The output tells us that the estimated value of the alpha parameter is about 0.0395, which is very close to zero.This means that the forecasts are based on both recent and less recent observations, though there is more weight placed on recent observations.

Plot of Holt-Winter prediction has shaded and blue portion. where the dark gray is the 80% confidence interval, the light gray is the 95% confidence interval, and the blue line are the actual predictions.

To test the accuracy, we can calculate the SSE for the in-sample forecast errors.

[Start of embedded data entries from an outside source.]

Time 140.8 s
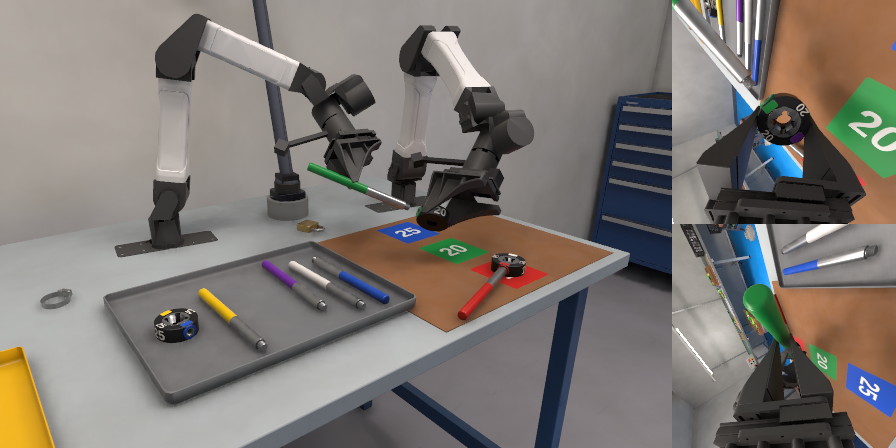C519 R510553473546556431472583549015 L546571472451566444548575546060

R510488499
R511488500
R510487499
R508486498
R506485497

beer_timeseries_hw <- hw(beer_timeseries,seasonal="additive", h=8)
beer_timeseries_hw$model
## Holt-Winters' additive method 
## 
## Call:
##  hw(y = beer_timeseries, h = 8, seasonal = "additive") 
## 
##   Smoothing parameters:
##     alpha = 0.0395 
##     beta  = 0.0395 
##     gamma = 0.1854 
## 
##   Initial states:
##     l = 258.2137 
##     b = 0.0239 
##     s=55.077 -23.9983 -37.4121 6.3335
## 
##   sigma:  9.738
## 
##      AIC     AICc      BIC 
## 653.6687 656.5719 674.1587
plot(beer_timeseries_hw$model)

plot(beer_timeseries_hw)

accuracy(beer_timeseries_hw)
##                    ME     RMSE      MAE       MPE     MAPE      MASE
## Training set 1.776628 9.737973 8.174546 0.4602816 2.523016 0.6036806
##                    ACF1
## Training set -0.1821053

Analysis of Residuals

It is quite clear than mean of Resoduals is approximately zero and fluctuating over mean of zero.

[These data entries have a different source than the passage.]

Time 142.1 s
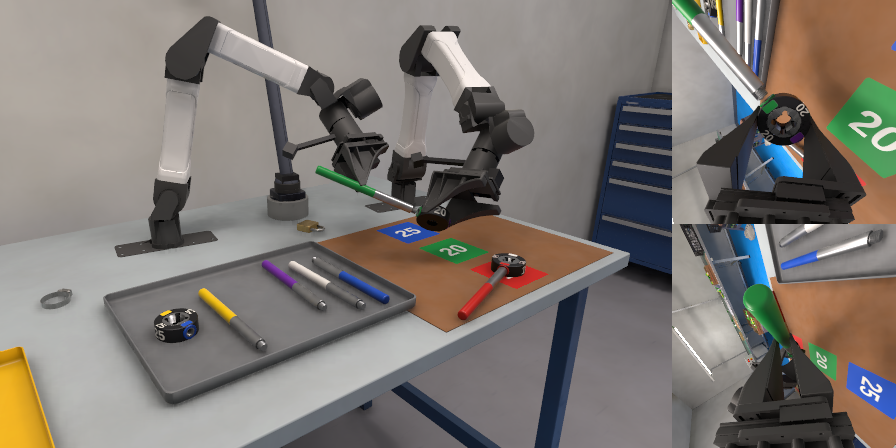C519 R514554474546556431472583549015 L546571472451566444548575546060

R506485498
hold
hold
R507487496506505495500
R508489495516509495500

To test the validity of this model we should also examine the correlations between the forecast errors. If correlation exists in the error terms, it is likely that the simple exponential smoothing forecasts could be improved upon by another technique. All the lines are well within blue hashed line.

plot(beer_timeseries_hw$residuals)
abline(0, 0) 

acf(beer_timeseries_hw$residuals)

Predict method is being used for next two quaterter value prediction. Note that hw method already does the forcast and it is not necessary to call the predict or forcast method for future value prediction.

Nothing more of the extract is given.